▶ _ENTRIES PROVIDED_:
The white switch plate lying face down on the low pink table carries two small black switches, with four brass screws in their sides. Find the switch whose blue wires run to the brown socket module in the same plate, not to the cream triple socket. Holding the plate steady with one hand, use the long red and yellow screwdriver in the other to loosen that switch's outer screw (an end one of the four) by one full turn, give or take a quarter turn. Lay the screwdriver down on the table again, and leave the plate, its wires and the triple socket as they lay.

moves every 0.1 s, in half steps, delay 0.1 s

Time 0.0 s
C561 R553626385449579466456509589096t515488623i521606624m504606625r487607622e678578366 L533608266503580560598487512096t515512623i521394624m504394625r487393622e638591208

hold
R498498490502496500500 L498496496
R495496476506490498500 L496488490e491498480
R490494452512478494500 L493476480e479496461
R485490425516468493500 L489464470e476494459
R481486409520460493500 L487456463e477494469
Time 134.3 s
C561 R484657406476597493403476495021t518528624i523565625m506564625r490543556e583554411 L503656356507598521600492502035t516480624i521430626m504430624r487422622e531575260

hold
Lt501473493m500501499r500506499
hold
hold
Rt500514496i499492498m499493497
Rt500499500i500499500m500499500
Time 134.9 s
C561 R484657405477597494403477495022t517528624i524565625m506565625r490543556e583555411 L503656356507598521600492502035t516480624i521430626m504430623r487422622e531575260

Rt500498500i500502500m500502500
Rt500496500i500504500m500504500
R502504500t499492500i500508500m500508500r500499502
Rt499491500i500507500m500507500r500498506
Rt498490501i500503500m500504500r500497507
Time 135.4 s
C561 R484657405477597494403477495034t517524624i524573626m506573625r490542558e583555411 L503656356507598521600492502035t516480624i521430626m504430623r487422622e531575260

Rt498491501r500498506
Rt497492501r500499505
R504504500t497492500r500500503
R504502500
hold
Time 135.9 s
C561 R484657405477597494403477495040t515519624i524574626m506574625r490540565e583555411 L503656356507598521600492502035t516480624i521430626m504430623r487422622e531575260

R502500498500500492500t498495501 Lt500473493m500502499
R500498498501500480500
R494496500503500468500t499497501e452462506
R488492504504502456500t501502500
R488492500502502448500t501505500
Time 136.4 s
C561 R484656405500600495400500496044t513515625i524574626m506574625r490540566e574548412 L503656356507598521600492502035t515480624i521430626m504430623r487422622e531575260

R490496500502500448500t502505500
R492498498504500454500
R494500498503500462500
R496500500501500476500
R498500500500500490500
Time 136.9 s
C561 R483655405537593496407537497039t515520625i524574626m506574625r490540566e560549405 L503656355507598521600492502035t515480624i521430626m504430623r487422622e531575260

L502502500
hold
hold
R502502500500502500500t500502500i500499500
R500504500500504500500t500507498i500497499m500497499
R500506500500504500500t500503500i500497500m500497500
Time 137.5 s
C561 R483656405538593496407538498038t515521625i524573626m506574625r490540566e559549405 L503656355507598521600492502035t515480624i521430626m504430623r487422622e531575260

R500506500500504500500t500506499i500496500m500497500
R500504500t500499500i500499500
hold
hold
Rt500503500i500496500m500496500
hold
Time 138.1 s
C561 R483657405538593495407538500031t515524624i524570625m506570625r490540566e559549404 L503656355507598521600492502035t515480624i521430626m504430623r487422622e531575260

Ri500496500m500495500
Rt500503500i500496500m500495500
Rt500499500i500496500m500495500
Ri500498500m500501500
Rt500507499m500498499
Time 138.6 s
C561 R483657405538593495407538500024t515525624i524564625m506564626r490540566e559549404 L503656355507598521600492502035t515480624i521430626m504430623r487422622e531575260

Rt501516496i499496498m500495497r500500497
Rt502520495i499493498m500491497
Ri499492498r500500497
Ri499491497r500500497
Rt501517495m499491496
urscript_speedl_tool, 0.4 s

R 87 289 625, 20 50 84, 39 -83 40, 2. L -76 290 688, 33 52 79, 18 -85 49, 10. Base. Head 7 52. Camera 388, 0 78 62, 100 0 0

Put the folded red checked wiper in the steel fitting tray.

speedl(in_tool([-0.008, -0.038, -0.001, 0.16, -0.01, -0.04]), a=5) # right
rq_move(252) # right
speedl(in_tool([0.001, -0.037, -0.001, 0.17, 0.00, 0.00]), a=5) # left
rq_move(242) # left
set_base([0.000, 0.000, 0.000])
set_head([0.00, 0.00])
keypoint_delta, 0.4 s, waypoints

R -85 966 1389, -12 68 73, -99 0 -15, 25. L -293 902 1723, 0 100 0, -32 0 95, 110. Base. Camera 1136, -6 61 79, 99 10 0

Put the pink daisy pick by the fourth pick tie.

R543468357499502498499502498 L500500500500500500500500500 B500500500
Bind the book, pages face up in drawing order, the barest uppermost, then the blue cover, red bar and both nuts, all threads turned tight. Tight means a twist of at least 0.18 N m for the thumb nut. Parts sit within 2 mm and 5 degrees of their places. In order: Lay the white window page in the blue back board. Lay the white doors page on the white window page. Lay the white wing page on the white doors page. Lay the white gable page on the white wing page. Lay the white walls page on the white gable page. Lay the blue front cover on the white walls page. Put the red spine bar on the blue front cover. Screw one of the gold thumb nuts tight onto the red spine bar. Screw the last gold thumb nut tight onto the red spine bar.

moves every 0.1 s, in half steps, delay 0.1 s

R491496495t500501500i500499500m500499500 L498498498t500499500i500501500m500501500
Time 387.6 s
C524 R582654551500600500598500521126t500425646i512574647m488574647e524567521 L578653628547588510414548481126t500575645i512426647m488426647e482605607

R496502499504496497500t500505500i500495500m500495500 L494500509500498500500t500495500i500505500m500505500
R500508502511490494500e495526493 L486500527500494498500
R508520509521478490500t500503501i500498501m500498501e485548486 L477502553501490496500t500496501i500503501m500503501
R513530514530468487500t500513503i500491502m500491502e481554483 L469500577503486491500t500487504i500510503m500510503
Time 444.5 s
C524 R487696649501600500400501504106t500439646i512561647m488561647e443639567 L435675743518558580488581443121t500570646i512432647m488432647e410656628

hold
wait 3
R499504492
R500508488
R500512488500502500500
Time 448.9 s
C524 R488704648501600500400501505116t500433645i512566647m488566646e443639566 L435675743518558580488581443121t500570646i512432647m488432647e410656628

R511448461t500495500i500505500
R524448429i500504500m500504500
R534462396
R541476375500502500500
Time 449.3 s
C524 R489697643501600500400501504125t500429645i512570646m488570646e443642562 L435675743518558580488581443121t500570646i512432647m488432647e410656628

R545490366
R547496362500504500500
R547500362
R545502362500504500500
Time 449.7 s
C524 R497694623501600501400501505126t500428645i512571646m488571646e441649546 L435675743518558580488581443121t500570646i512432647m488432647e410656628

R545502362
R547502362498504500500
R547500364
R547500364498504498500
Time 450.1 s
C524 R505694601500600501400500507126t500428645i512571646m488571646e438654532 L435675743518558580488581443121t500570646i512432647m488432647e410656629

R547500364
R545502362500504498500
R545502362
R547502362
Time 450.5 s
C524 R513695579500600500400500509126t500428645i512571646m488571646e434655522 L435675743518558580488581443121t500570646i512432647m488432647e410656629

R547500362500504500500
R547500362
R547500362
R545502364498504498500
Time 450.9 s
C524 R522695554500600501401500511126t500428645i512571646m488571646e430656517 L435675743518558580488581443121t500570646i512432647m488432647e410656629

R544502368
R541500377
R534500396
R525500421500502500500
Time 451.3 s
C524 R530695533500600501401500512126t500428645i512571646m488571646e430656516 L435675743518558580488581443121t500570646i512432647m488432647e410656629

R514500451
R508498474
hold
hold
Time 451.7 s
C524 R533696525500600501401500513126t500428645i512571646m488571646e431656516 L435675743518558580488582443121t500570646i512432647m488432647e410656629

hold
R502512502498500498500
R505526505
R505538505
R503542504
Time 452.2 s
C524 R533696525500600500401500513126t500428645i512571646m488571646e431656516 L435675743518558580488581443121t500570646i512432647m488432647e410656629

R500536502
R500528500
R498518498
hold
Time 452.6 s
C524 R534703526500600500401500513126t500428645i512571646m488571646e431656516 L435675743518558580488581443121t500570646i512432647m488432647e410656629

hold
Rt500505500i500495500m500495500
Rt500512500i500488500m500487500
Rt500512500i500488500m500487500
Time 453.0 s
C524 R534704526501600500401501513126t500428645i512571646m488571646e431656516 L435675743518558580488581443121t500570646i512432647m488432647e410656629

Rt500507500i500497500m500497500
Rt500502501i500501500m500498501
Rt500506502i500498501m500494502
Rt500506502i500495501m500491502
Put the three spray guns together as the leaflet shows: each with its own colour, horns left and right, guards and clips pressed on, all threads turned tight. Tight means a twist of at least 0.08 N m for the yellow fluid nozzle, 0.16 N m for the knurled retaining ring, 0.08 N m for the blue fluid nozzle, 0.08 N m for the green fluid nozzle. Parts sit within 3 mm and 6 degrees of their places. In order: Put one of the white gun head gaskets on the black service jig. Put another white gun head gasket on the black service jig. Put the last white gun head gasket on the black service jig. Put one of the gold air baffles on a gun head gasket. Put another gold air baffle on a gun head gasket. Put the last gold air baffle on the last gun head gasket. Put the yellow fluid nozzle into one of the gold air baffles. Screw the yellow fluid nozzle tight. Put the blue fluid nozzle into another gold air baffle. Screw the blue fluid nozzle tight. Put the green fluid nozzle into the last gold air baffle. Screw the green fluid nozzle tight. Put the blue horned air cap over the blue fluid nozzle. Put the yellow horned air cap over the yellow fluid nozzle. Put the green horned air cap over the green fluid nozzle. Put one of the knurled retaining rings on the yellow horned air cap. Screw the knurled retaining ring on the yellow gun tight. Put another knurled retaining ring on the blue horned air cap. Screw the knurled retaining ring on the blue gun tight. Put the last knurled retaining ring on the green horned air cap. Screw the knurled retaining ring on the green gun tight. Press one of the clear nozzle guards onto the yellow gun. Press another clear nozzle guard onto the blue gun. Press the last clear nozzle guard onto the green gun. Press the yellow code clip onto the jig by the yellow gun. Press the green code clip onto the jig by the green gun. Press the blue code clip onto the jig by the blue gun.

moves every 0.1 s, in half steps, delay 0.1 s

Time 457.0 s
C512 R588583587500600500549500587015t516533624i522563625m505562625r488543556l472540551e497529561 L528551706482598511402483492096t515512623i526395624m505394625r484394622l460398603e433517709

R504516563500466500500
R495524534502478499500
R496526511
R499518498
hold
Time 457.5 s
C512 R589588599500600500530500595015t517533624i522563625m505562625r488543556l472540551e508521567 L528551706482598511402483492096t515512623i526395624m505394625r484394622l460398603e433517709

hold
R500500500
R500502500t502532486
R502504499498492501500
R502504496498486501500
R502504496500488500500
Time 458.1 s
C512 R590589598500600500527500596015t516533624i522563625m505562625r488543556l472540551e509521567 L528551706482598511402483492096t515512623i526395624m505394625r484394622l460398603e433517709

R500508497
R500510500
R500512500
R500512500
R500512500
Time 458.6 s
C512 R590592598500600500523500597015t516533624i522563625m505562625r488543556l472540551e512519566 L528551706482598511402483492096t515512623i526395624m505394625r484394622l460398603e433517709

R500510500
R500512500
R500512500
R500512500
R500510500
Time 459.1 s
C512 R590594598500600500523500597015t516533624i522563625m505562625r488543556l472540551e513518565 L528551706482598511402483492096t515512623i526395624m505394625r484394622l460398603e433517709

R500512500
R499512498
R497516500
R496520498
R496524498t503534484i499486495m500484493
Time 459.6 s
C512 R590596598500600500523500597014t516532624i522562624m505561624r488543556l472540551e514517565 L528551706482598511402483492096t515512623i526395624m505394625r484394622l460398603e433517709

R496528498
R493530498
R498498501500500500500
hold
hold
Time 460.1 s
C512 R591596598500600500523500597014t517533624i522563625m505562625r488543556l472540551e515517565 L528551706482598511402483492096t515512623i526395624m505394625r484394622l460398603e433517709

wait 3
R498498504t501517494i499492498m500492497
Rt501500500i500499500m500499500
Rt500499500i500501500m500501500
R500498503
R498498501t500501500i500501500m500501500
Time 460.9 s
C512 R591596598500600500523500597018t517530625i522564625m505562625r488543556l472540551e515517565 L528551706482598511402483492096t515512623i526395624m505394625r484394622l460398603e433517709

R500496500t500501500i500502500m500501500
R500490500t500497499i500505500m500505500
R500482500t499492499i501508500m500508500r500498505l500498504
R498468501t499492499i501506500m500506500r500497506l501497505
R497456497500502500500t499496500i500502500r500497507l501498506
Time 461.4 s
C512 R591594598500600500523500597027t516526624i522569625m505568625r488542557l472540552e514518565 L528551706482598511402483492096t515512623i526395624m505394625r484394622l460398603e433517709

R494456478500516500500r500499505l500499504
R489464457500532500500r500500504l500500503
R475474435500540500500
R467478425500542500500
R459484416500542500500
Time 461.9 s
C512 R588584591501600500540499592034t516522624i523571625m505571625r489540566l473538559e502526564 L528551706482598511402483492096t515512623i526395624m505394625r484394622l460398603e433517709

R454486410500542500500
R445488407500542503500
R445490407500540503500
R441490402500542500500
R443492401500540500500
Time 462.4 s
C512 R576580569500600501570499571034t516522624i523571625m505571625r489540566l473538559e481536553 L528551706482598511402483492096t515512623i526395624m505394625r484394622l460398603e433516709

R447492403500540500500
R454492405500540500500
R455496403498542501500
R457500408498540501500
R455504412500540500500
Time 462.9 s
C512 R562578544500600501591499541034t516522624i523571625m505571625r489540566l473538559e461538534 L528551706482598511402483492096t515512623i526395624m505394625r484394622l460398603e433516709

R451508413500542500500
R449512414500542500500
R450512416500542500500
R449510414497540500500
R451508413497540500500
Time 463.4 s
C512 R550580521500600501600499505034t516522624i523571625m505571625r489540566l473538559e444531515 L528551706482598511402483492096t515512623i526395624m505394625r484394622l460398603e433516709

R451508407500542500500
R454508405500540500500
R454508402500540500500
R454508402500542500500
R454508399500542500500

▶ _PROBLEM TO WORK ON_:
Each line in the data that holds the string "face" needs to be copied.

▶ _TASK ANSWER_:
The white switch plate lying face down on the low pink table carries two small black switches, with four brass screws in their sides. Find the switch whose blue wires run to the brown socket module in the same plate, not to the cream triple socket. Holding the plate steady with one hand, use the long red and yellow screwdriver in the other to loosen that switch's outer screw (an end one of the four) by one full turn, give or take a quarter turn. Lay the screwdriver down on the table again, and leave the plate, its wires and the triple socket as they lay.
Bind the book, pages face up in drawing order, the barest uppermost, then the blue cover, red bar and both nuts, all threads turned tight. Tight means a twist of at least 0.18 N m for the thumb nut. Parts sit within 2 mm and 5 degrees of their places. In order: Lay the white window page in the blue back board. Lay the white doors page on the white window page. Lay the white wing page on the white doors page. Lay the white gable page on the white wing page. Lay the white walls page on the white gable page. Lay the blue front cover on the white walls page. Put the red spine bar on the blue front cover. Screw one of the gold thumb nuts tight onto the red spine bar. Screw the last gold thumb nut tight onto the red spine bar.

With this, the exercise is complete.